= Lois Roisman =

American poet

Lois Roisman (March 29, 1938 – June 2, 2008) was an American philanthropist, playwright and poet.

== Background ==
Lois Levin was a native of Fayetteville, Texas, and a graduate of the University of Oklahoma. Following her marriage to Arnold Fagin, with whom she had three children (Barry Fagin, Dan Fagin and Lisa Fagin Davis), she spent much of her early life in Oklahoma City, where she was a medical editor, ran a charitable group and helped start a summer arts program for grade-school students. Following her divorce in 1976 she married Anthony Roisman and relocated to Washington, DC in 1980.

== Career ==
Roisman was the first executive director of the Jewish Funds for Justice, the first national Jewish grant-making organization focused on supporting non-Jewish causes in the United States. Roisman was previously executive director of the Oklahoma City Community Foundation. Roisman spent over 20 years in the field of philanthropy. The American Jewish Committee in 1986 reported that Roisman believed that "political and religious developments were causing Jews to reassess their position in American life. "The Moral Majority's call for the Christianization of America underlines the importance of a more active Jewish participation in efforts to create a just society", she said.
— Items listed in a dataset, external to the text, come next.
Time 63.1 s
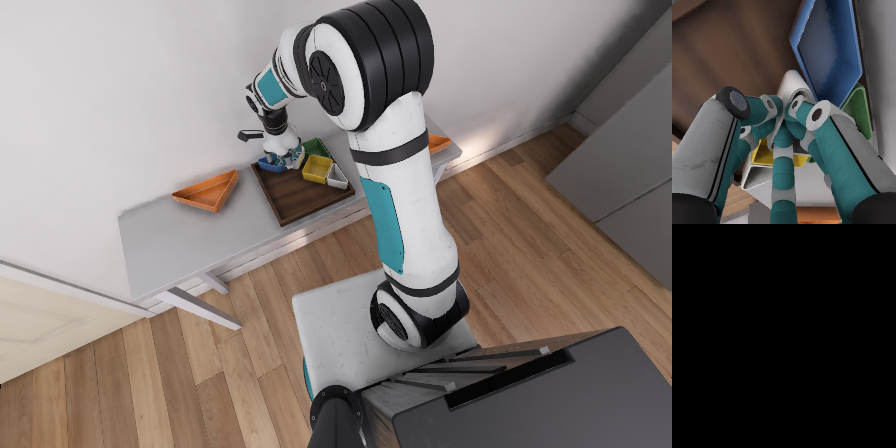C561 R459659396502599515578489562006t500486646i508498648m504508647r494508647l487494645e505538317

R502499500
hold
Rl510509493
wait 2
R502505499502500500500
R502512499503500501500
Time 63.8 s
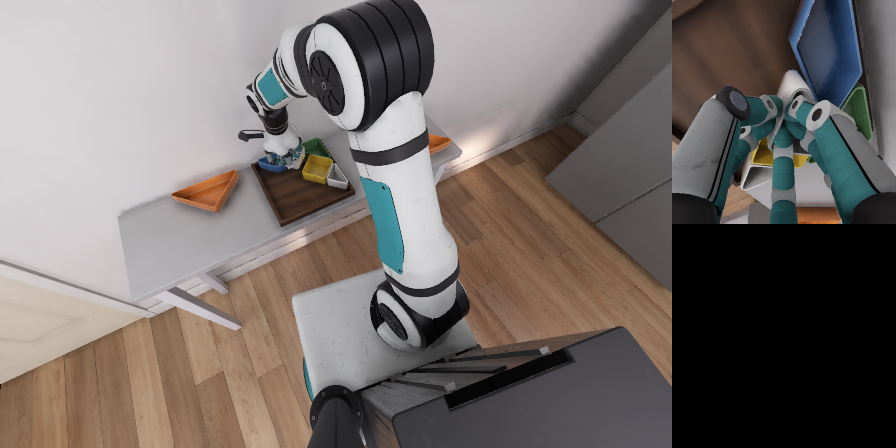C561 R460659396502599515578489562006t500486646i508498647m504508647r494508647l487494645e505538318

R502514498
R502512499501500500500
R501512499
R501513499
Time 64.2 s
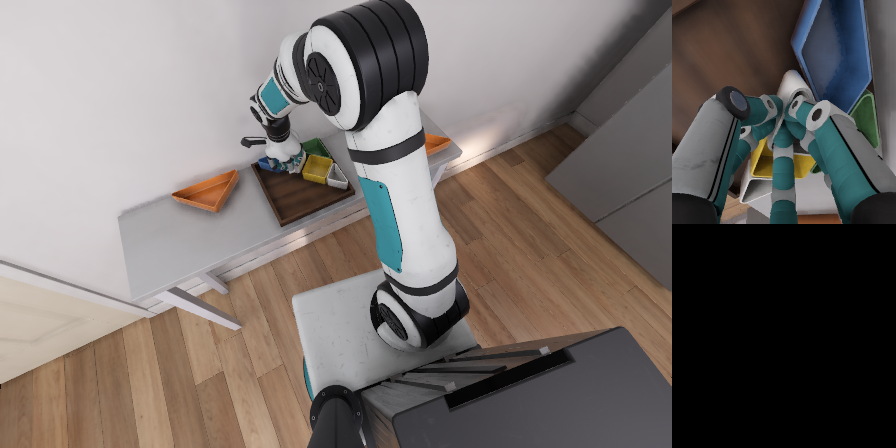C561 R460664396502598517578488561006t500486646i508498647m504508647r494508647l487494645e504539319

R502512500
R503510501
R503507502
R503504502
Initial grants made by the fund were to Navajos in Arizona, homeless African-Americans in Boston, and low-income Mexican-Americans in Colorado." The group was also an early funder of a young community organizer in Chicago named Barack Obama.
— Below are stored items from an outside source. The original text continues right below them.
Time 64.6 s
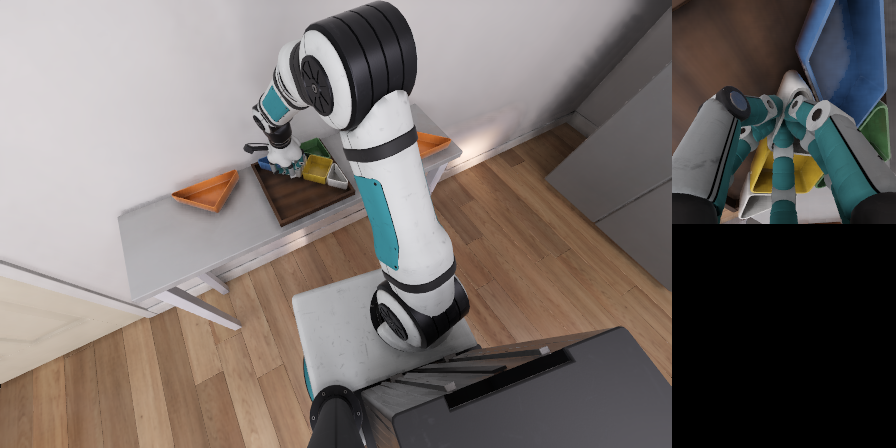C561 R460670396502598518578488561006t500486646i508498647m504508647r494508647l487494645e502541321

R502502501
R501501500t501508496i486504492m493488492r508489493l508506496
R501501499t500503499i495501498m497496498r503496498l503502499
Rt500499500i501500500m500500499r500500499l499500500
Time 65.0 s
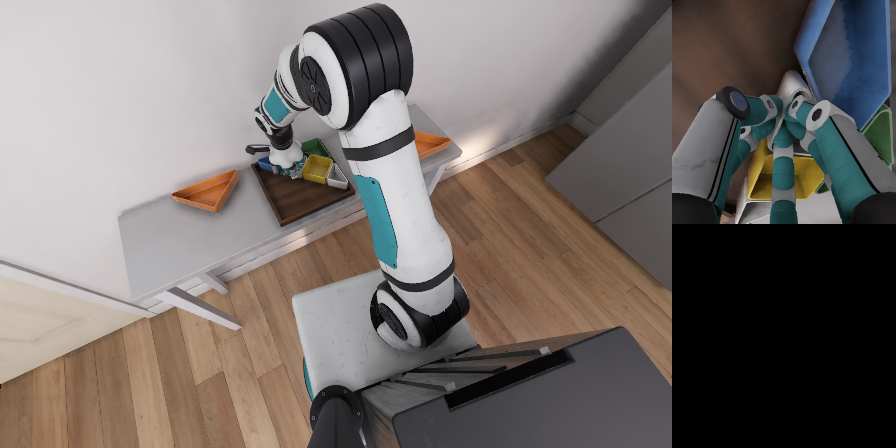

While living in Washington, D.C., Roisman and others founded the charity, Silent Partners to give assistance, albeit anonymously, to the Neval Thomas Elementary School in the struggling Anacostia section.

According to Roisman's June 13, 2008 obituary in The Washington Post, Silent Partners purchased supplies and provided unrestricted funds to use throughout the school year to pay for field trips and other activities. In 1993 she was quoted in the Washingtonian magazine that the "silent" aspect also taught a lesson to the children of the more-affluent donors, that "the highest form of philanthropy is anonymous".

== Death ==
Roisman later moved to Lyme, New Hampshire, with her second husband, the environmental attorney Anthony Roisman, where she concentrated on writing plays and poetry. She died in Lyme, New Hampshire from congestive heart disease in 2008, aged 70.

== Plays ==
Her seven plays included Nobody's Gilgul, a comedy about a female lawyer and an angel from the shtetl or poor Jewish community. It was performed at community theaters nationally and won the Outstanding New Play award at the 1993 Source Theater Festival in the District of Columbia. This was later memorialized in her anthology, Making A Scene: The Contemporary Drama of Jewish Women and another drama, The Linden Tree, earned Roisman the 2001 Vermont Playwrights Award.

== Poetry ==
Her poetry was frequently published in journals, including the Litchfield Review and Light Quarterly, and she won the 2005 Petra Kenney poetry competition in the category of comic verse. Her first book of poetry, published posthumously, was The Verse Within: Conversing with Hasidic Tales.